Santamaria also faces three counts concerning conspiracy, smuggling firearms and interstate shipments of firearms. 


  1. Parents remember there is always a consequence to pay, if you let your children have their way. To all of you young men involved in this, you should be ashamed of yourselves. Look at how many deaths we have had because of the firearm in Cayman. I do hope that all of you will think seriously about what you were doing, and I do hope all parents will keep a close watch on their children activities. It begins in the home.

  2. @fair and balance.

    Not many people would be up front to agree with you because they like to point to other reason why young men turn to crimes and sadly they often blame it on the Jamaicans. One poster even went as far as saying it is the Jamaicans taught their children to be involved in serious crimes. and sometimes when serious crimes are committed you hear they look like or sound like Jamaicans. The fact is that These children are spoiled brats. They come to believe that society owe them something without they work for it. I hope this will be a warning to those who contemplate antisocial acts in the society in the future. Time will eventually catch up with you and parent who keep saying society is mean and crude to the youths, tell the ATF, DEA and the US Government that.

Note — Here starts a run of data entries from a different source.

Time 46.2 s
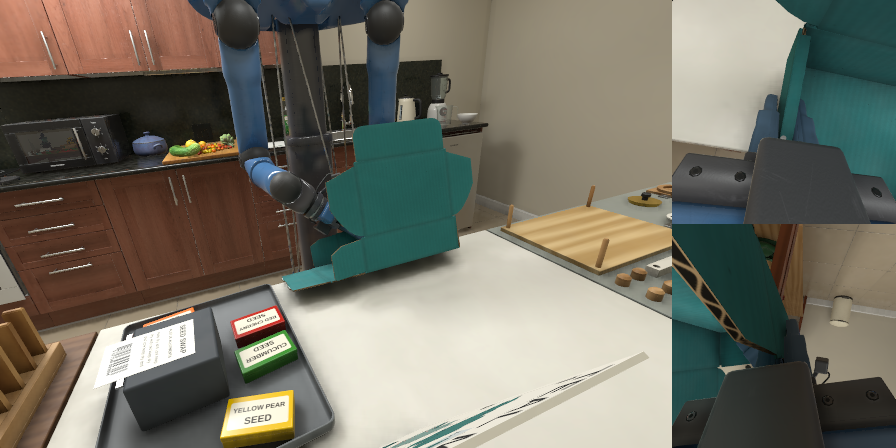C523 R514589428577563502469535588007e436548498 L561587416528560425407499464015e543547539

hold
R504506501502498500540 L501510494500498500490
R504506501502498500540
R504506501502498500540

  3. I think parents need to find out why the kids joined a gang. Did they join to get rich? Was it the easy life? Weren’t they frightened when their friends got threatened or shot. What was their incentive? drugs? selling guns?
    Did they work? Were they hanging around watching TV or video games? Did they always have money ? Did they give you money?
    These are things you need to know and watch for . You need to watch ,what are their interests and friends. Good luck

  4. Cayman should give every citizen a gun to carry. I guarantee you the crime rate would drop and the idiots robbing banks woud think before pulling guns when everyone in the bank probably had one too. Seems to work very well in Texas.

  5. @brh – if that is true then why don’t you have low crime rates in the U.S. where you have the right to bear arms? Why is the gun homicide rate per capita in the U.S. 30 times that of Britain and Australia?

  6. @Mr.Islander – I think you will find that Jamaicans are ‘blamed’ for crimes and introducing criminal culture in many countries, including the UK, Canada and the U.S.

  7. @fairbalanced: What a ridiculous assumption. I read the paper regularly and I don’t hear anyone blaming Jamaicans for crime in Cayman, except of course for the murders and drug running some are locked up for.
    But if their behavior in Jamaica is any example I am glad that is not brought to Cayman, with 1500 killing in Jamaica last year, and well on their way to break last year records this year.

    Jamaica pointed to the US for the reason their country was flooded with guns, and asked officials to do something about it. When it was reported in this paper, I said; Cayman would also benefit if the US acted, and it looks like we are benefiting. I give credit to the US authorities for catching these criminals.

    There was a report recently of three Jamaican Nationals being caught importing drugs and ammo, I did not hear an outcry from Caymanians about that.. But if you need to use a Cayman negative to put a positive spin on Jamaicans, go right ahead. I give Jamaicans abroad positive points for the impact they have on their country economy, by working hard and sending their hard earned money home.

    Guilty! Take your medicine and come back home when it is over, everyone makes mistakes.